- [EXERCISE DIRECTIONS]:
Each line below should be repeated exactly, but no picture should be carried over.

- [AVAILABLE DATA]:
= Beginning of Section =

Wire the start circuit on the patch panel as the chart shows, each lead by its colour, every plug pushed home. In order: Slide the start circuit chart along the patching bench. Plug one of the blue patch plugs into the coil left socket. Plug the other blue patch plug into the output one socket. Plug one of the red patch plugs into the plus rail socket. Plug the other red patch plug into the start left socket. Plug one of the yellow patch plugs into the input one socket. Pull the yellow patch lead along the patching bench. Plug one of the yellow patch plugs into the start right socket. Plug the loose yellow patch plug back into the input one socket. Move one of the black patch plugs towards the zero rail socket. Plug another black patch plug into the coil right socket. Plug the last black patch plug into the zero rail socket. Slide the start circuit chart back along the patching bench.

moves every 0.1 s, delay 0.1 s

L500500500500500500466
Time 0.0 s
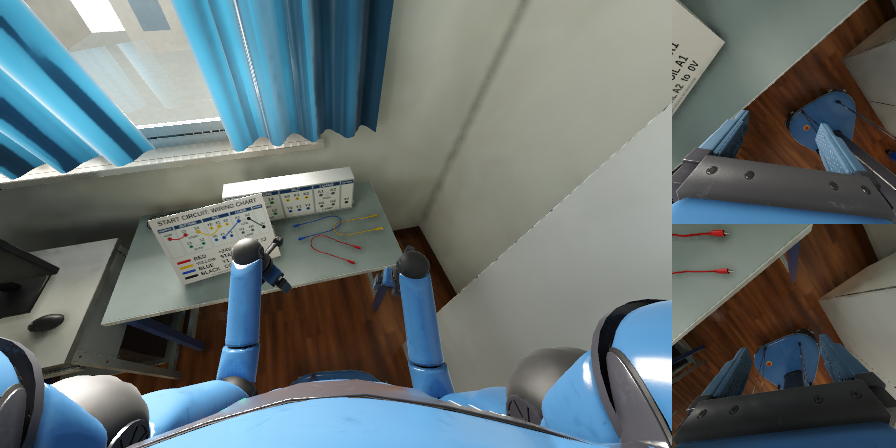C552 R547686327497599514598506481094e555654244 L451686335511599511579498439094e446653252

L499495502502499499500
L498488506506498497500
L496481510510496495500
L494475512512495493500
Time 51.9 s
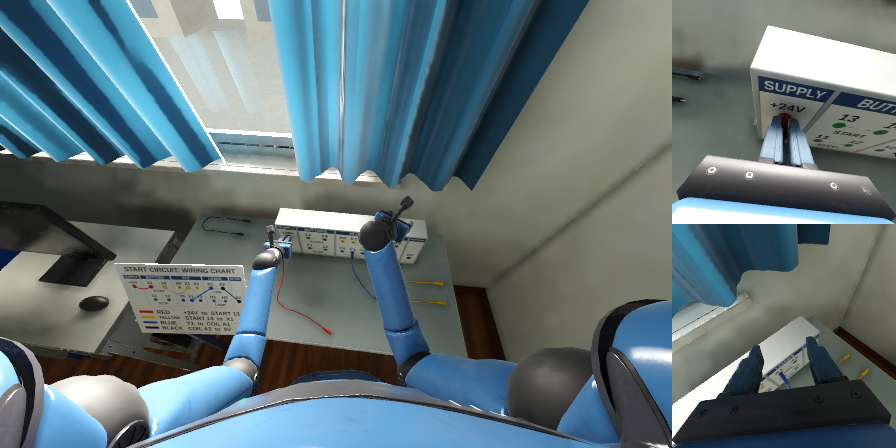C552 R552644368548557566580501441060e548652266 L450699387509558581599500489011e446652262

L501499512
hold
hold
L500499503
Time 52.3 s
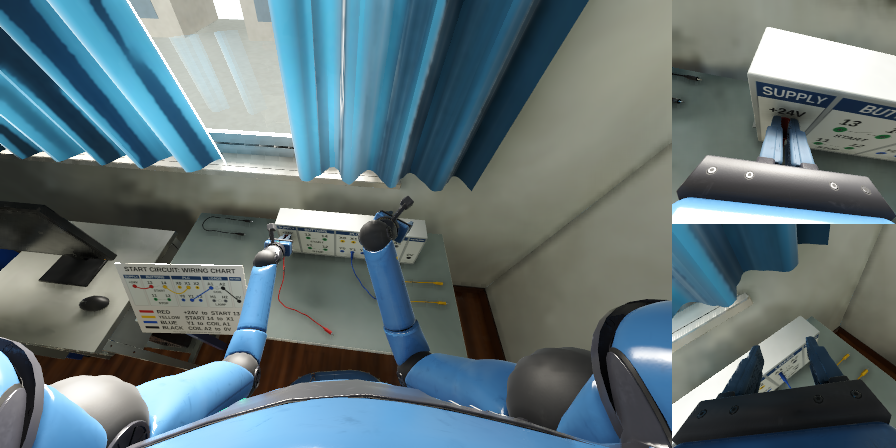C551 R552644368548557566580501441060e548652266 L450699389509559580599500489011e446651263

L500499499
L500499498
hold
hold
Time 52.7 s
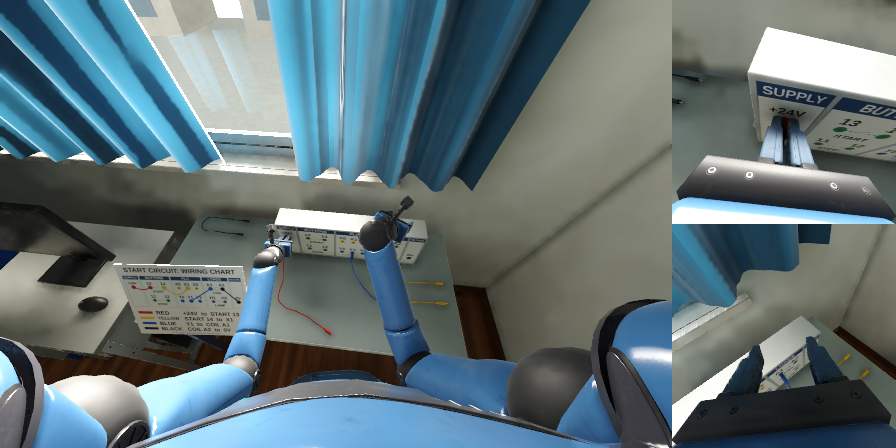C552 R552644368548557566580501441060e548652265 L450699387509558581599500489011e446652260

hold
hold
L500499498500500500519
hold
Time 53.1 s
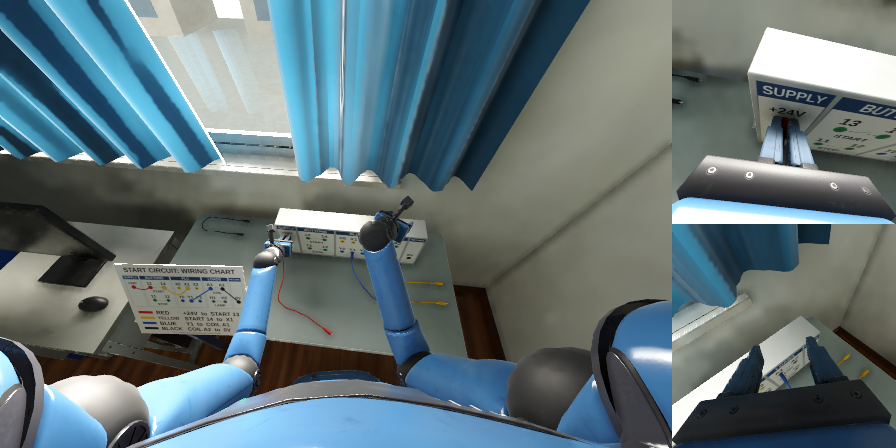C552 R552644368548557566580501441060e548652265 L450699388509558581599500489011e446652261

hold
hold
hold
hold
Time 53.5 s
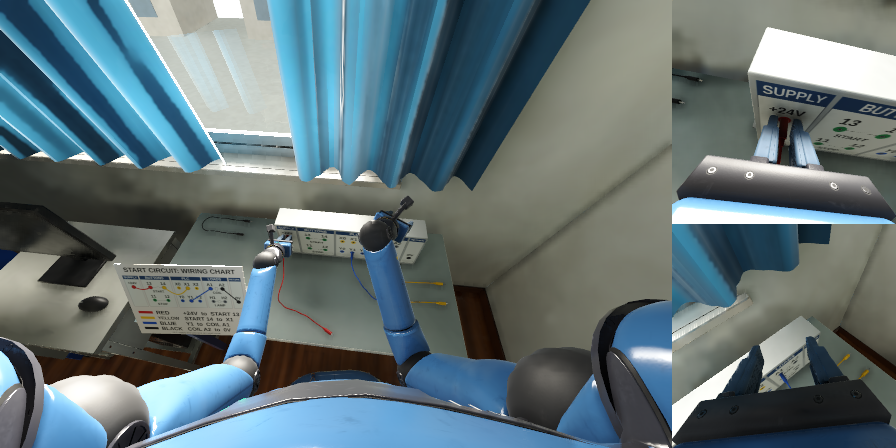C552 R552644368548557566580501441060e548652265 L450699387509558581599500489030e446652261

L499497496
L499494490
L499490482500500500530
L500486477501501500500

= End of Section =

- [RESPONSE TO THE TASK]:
Wire the start circuit on the patch panel as the chart shows, each lead by its colour, every plug pushed home. In order: Slide the start circuit chart along the patching bench. Plug one of the blue patch plugs into the coil left socket. Plug the other blue patch plug into the output one socket. Plug one of the red patch plugs into the plus rail socket. Plug the other red patch plug into the start left socket. Plug one of the yellow patch plugs into the input one socket. Pull the yellow patch lead along the patching bench. Plug one of the yellow patch plugs into the start right socket. Plug the loose yellow patch plug back into the input one socket. Move one of the black patch plugs towards the zero rail socket. Plug another black patch plug into the coil right socket. Plug the last black patch plug into the zero rail socket. Slide the start circuit chart back along the patching bench.

moves every 0.1 s, delay 0.1 s

L500500500500500500466
Time 0.0 s
C552 R547686327497599514598506481094e555654244 L451686335511599511579498439094e446653252

L499495502502499499500
L498488506506498497500
L496481510510496495500
L494475512512495493500
Time 51.9 s
C552 R552644368548557566580501441060e548652266 L450699387509558581599500489011e446652262

L501499512
hold
hold
L500499503
Time 52.3 s
C551 R552644368548557566580501441060e548652266 L450699389509559580599500489011e446651263

L500499499
L500499498
hold
hold
Time 52.7 s
C552 R552644368548557566580501441060e548652265 L450699387509558581599500489011e446652260

hold
hold
L500499498500500500519
hold
Time 53.1 s
C552 R552644368548557566580501441060e548652265 L450699388509558581599500489011e446652261

hold
hold
hold
hold
Time 53.5 s
C552 R552644368548557566580501441060e548652265 L450699387509558581599500489030e446652261

L499497496
L499494490
L499490482500500500530
L500486477501501500500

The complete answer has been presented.